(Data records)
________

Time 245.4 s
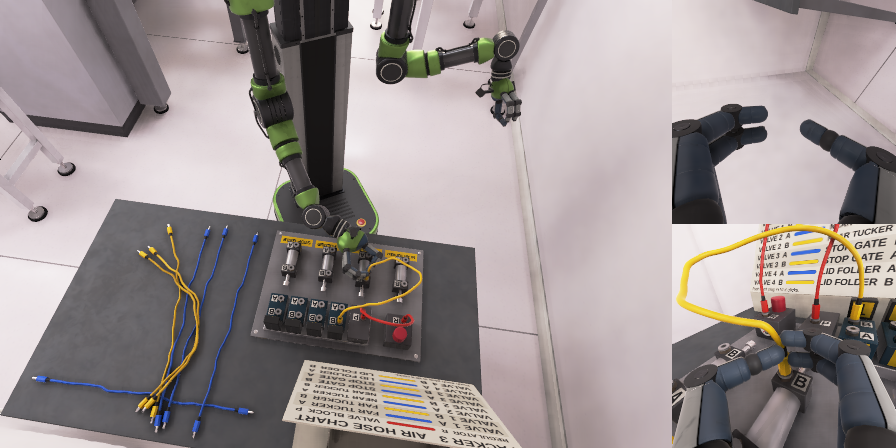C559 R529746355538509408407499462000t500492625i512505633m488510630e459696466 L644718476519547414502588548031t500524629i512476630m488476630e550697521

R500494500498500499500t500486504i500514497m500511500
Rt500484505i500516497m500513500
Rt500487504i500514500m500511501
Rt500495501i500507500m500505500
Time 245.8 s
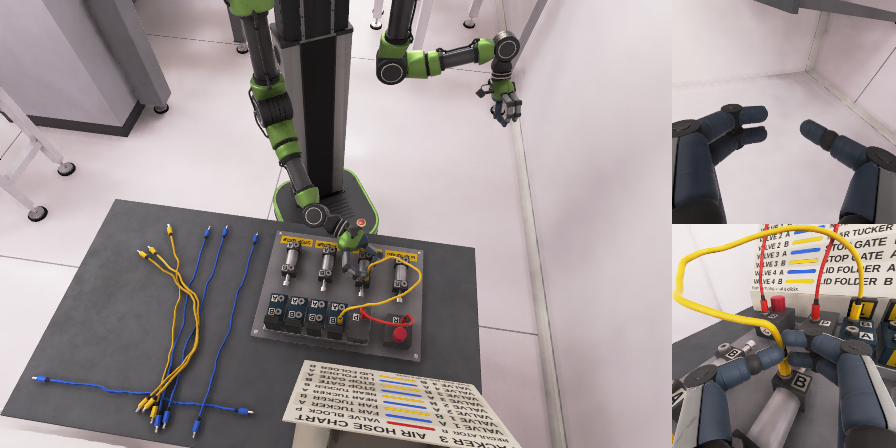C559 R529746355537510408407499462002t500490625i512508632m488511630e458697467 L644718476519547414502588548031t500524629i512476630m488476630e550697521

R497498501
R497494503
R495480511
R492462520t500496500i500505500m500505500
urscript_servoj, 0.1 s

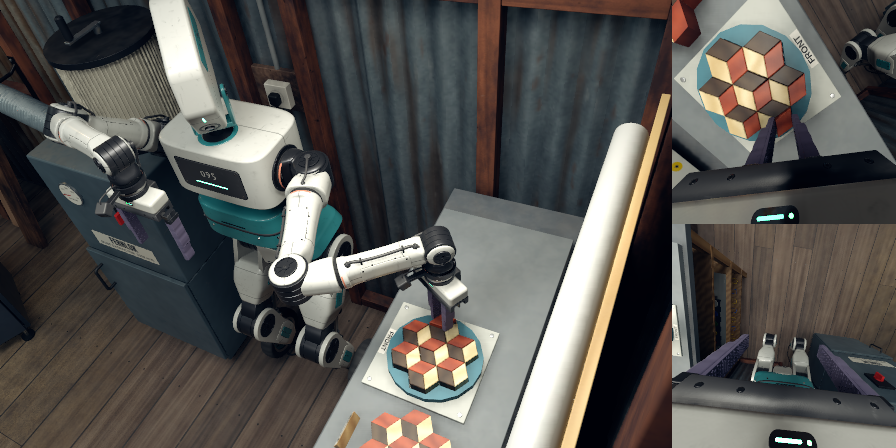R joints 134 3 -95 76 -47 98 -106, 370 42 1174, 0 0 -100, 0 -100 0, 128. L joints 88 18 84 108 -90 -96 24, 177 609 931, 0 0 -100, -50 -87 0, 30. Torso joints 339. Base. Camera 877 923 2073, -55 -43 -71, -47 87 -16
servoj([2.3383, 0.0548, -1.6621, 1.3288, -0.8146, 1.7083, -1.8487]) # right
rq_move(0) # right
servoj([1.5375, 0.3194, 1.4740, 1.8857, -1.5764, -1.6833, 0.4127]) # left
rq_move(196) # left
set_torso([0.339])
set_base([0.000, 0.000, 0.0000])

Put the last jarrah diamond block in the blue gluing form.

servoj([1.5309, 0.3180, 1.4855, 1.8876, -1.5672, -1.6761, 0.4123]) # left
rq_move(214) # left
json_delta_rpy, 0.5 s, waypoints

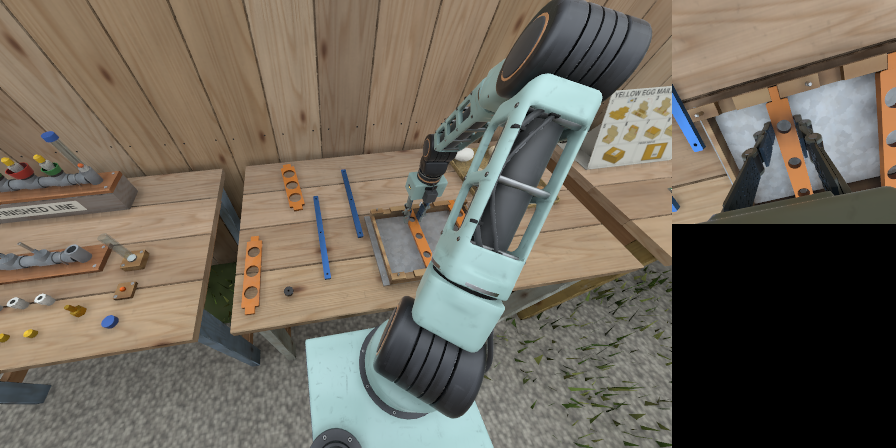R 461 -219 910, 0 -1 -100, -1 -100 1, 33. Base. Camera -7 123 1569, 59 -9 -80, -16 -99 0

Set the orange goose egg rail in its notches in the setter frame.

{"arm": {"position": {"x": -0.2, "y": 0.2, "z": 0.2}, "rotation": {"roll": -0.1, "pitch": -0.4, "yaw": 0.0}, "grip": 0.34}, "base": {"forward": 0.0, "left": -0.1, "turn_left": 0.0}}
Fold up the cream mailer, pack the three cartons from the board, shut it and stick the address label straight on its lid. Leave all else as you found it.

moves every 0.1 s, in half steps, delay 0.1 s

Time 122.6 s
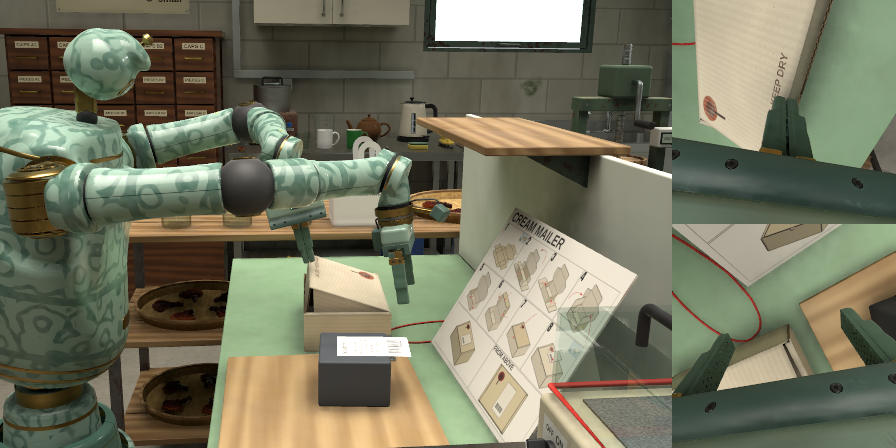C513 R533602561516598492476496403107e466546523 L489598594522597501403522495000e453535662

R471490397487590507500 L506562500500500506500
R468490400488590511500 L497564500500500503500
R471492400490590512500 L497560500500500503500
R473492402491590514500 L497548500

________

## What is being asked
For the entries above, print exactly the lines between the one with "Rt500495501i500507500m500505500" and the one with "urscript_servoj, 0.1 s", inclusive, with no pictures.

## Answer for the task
Rt500495501i500507500m500505500
Time 245.8 s
C559 R529746355537510408407499462002t500490625i512508632m488511630e458697467 L644718476519547414502588548031t500524629i512476630m488476630e550697521

R497498501
R497494503
R495480511
R492462520t500496500i500505500m500505500
urscript_servoj, 0.1 s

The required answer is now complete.